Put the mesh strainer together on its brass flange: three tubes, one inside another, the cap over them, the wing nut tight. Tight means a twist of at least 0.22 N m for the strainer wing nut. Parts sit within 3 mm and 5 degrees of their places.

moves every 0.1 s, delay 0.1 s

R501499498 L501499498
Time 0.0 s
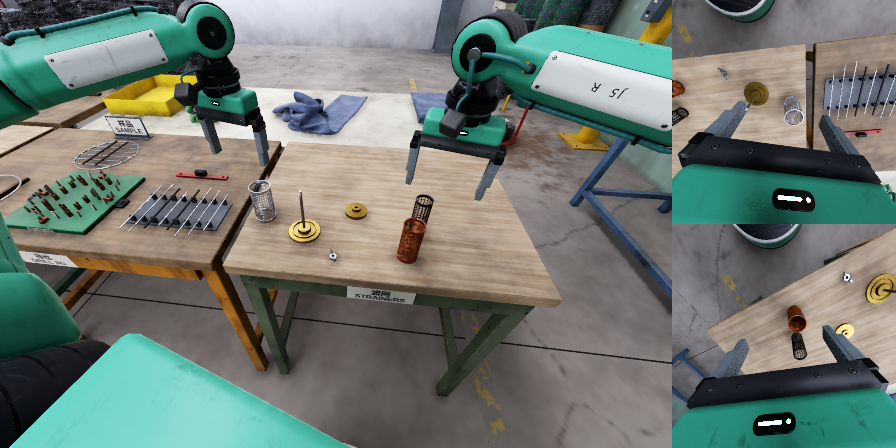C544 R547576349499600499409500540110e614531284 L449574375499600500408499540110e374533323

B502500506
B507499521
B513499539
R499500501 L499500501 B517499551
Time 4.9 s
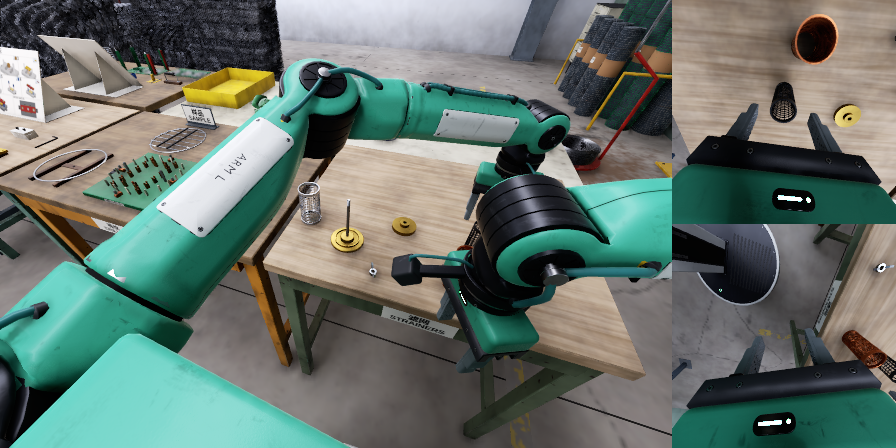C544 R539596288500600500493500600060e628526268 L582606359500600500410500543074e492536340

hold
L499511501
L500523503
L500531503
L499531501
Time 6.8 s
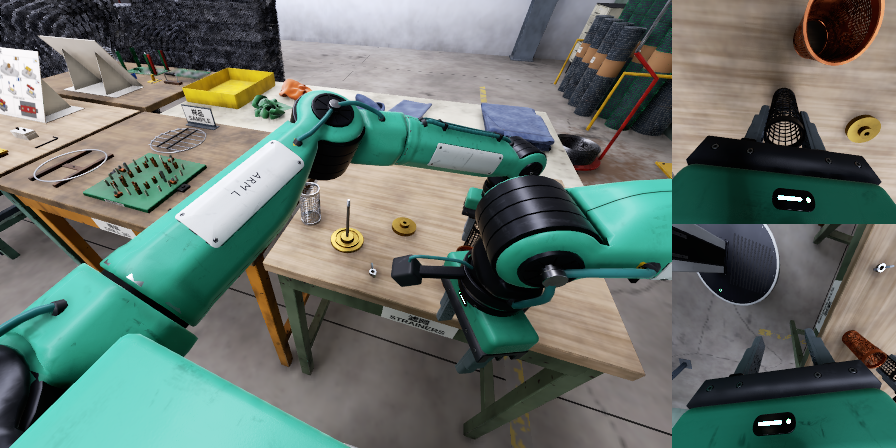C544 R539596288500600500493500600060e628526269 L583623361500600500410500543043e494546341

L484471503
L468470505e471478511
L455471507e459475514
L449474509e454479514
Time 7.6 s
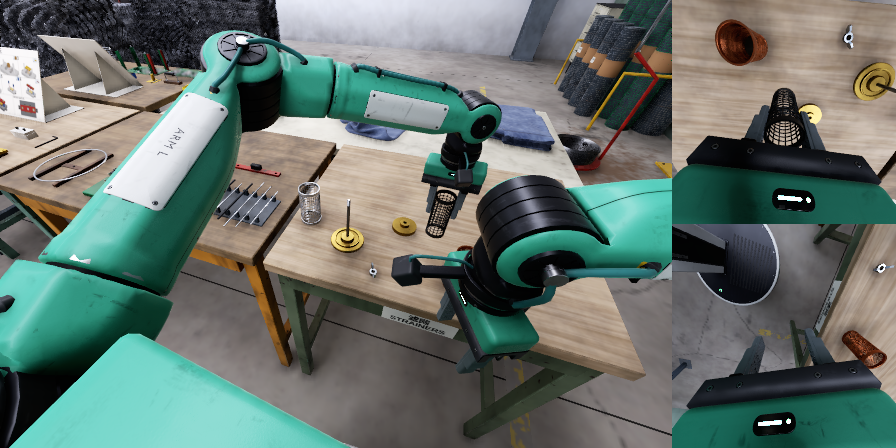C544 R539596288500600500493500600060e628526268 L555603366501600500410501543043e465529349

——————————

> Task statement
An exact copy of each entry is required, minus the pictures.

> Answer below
Put the mesh strainer together on its brass flange: three tubes, one inside another, the cap over them, the wing nut tight. Tight means a twist of at least 0.22 N m for the strainer wing nut. Parts sit within 3 mm and 5 degrees of their places.

moves every 0.1 s, delay 0.1 s

R501499498 L501499498
Time 0.0 s
C544 R547576349499600499409500540110e614531284 L449574375499600500408499540110e374533323

B502500506
B507499521
B513499539
R499500501 L499500501 B517499551
Time 4.9 s
C544 R539596288500600500493500600060e628526268 L582606359500600500410500543074e492536340

hold
L499511501
L500523503
L500531503
L499531501
Time 6.8 s
C544 R539596288500600500493500600060e628526269 L583623361500600500410500543043e494546341

L484471503
L468470505e471478511
L455471507e459475514
L449474509e454479514
Time 7.6 s
C544 R539596288500600500493500600060e628526268 L555603366501600500410501543043e465529349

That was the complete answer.